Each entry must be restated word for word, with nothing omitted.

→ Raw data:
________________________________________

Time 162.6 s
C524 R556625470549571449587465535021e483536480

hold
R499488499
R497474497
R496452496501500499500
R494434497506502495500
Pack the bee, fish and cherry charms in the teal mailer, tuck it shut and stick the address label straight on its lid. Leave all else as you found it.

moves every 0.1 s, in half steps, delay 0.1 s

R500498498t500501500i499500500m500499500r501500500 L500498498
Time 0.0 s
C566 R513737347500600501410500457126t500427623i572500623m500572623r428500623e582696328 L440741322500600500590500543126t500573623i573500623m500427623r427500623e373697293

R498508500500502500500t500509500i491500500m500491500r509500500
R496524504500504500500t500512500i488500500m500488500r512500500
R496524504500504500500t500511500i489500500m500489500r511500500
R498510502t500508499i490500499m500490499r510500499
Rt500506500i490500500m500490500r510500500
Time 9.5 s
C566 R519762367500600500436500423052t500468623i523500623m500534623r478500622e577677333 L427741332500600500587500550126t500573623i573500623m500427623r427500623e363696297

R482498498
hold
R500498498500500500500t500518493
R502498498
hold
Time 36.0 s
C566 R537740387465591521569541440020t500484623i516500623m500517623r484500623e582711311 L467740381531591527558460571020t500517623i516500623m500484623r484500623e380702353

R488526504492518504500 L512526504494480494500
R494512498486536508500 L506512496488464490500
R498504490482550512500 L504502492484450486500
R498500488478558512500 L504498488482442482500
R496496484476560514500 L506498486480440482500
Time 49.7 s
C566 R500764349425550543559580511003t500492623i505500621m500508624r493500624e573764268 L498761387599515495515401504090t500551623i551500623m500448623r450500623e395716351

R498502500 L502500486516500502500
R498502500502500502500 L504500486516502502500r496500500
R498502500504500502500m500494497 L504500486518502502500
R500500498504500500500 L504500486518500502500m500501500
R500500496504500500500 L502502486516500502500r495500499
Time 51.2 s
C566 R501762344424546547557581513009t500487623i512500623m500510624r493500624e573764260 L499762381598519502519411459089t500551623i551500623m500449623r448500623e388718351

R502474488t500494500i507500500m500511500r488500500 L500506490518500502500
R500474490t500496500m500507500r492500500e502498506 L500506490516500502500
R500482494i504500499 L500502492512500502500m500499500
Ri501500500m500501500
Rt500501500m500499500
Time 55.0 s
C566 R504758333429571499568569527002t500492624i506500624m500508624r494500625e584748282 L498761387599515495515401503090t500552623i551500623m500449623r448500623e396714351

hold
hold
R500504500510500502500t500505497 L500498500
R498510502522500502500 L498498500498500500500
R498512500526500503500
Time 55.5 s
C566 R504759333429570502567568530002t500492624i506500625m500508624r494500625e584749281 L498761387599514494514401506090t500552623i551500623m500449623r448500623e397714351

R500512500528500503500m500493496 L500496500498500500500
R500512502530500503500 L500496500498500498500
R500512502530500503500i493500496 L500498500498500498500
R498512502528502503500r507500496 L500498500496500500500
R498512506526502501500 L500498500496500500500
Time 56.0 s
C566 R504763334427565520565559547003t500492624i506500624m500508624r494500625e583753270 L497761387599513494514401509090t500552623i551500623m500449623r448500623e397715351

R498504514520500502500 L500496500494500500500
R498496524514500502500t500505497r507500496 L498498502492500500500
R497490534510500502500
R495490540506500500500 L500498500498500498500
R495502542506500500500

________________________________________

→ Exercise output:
Time 162.6 s
C524 R556625470549571449587465535021e483536480

hold
R499488499
R497474497
R496452496501500499500
R494434497506502495500
Pack the bee, fish and cherry charms in the teal mailer, tuck it shut and stick the address label straight on its lid. Leave all else as you found it.

moves every 0.1 s, in half steps, delay 0.1 s

R500498498t500501500i499500500m500499500r501500500 L500498498
Time 0.0 s
C566 R513737347500600501410500457126t500427623i572500623m500572623r428500623e582696328 L440741322500600500590500543126t500573623i573500623m500427623r427500623e373697293

R498508500500502500500t500509500i491500500m500491500r509500500
R496524504500504500500t500512500i488500500m500488500r512500500
R496524504500504500500t500511500i489500500m500489500r511500500
R498510502t500508499i490500499m500490499r510500499
Rt500506500i490500500m500490500r510500500
Time 9.5 s
C566 R519762367500600500436500423052t500468623i523500623m500534623r478500622e577677333 L427741332500600500587500550126t500573623i573500623m500427623r427500623e363696297

R482498498
hold
R500498498500500500500t500518493
R502498498
hold
Time 36.0 s
C566 R537740387465591521569541440020t500484623i516500623m500517623r484500623e582711311 L467740381531591527558460571020t500517623i516500623m500484623r484500623e380702353

R488526504492518504500 L512526504494480494500
R494512498486536508500 L506512496488464490500
R498504490482550512500 L504502492484450486500
R498500488478558512500 L504498488482442482500
R496496484476560514500 L506498486480440482500
Time 49.7 s
C566 R500764349425550543559580511003t500492623i505500621m500508624r493500624e573764268 L498761387599515495515401504090t500551623i551500623m500448623r450500623e395716351

R498502500 L502500486516500502500
R498502500502500502500 L504500486516502502500r496500500
R498502500504500502500m500494497 L504500486518502502500
R500500498504500500500 L504500486518500502500m500501500
R500500496504500500500 L502502486516500502500r495500499
Time 51.2 s
C566 R501762344424546547557581513009t500487623i512500623m500510624r493500624e573764260 L499762381598519502519411459089t500551623i551500623m500449623r448500623e388718351

R502474488t500494500i507500500m500511500r488500500 L500506490518500502500
R500474490t500496500m500507500r492500500e502498506 L500506490516500502500
R500482494i504500499 L500502492512500502500m500499500
Ri501500500m500501500
Rt500501500m500499500
Time 55.0 s
C566 R504758333429571499568569527002t500492624i506500624m500508624r494500625e584748282 L498761387599515495515401503090t500552623i551500623m500449623r448500623e396714351

hold
hold
R500504500510500502500t500505497 L500498500
R498510502522500502500 L498498500498500500500
R498512500526500503500
Time 55.5 s
C566 R504759333429570502567568530002t500492624i506500625m500508624r494500625e584749281 L498761387599514494514401506090t500552623i551500623m500449623r448500623e397714351

R500512500528500503500m500493496 L500496500498500500500
R500512502530500503500 L500496500498500498500
R500512502530500503500i493500496 L500498500498500498500
R498512502528502503500r507500496 L500498500496500500500
R498512506526502501500 L500498500496500500500
Time 56.0 s
C566 R504763334427565520565559547003t500492624i506500624m500508624r494500625e583753270 L497761387599513494514401509090t500552623i551500623m500449623r448500623e397715351

R498504514520500502500 L500496500494500500500
R498496524514500502500t500505497r507500496 L498498502492500500500
R497490534510500502500
R495490540506500500500 L500498500498500498500
R495502542506500500500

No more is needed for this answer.